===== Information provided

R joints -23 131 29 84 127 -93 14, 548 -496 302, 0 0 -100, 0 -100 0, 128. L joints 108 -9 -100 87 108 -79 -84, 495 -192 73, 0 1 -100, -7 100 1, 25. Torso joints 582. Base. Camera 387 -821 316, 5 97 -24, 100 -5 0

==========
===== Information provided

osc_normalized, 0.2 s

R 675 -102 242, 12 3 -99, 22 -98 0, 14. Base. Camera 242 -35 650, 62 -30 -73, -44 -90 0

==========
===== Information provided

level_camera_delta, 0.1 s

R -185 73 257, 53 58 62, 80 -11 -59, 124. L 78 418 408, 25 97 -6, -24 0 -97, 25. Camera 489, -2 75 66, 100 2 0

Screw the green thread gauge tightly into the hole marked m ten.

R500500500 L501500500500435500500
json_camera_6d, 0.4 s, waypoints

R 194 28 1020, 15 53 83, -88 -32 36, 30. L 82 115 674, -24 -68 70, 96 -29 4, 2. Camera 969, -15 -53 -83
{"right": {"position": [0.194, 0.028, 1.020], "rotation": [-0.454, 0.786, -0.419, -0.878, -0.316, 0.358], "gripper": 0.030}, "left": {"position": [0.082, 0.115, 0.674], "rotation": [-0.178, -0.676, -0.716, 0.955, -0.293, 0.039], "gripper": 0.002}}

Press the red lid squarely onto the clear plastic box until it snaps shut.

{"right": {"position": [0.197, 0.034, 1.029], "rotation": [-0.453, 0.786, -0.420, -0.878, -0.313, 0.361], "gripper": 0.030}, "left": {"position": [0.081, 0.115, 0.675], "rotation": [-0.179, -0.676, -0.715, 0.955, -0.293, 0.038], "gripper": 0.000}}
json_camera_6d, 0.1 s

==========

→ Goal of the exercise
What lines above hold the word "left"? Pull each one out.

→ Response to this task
{"right": {"position": [0.194, 0.028, 1.020], "rotation": [-0.454, 0.786, -0.419, -0.878, -0.316, 0.358], "gripper": 0.030}, "left": {"position": [0.082, 0.115, 0.674], "rotation": [-0.178, -0.676, -0.716, 0.955, -0.293, 0.039], "gripper": 0.002}}
{"right": {"position": [0.197, 0.034, 1.029], "rotation": [-0.453, 0.786, -0.420, -0.878, -0.313, 0.361], "gripper": 0.030}, "left": {"position": [0.081, 0.115, 0.675], "rotation": [-0.179, -0.676, -0.715, 0.955, -0.293, 0.038], "gripper": 0.000}}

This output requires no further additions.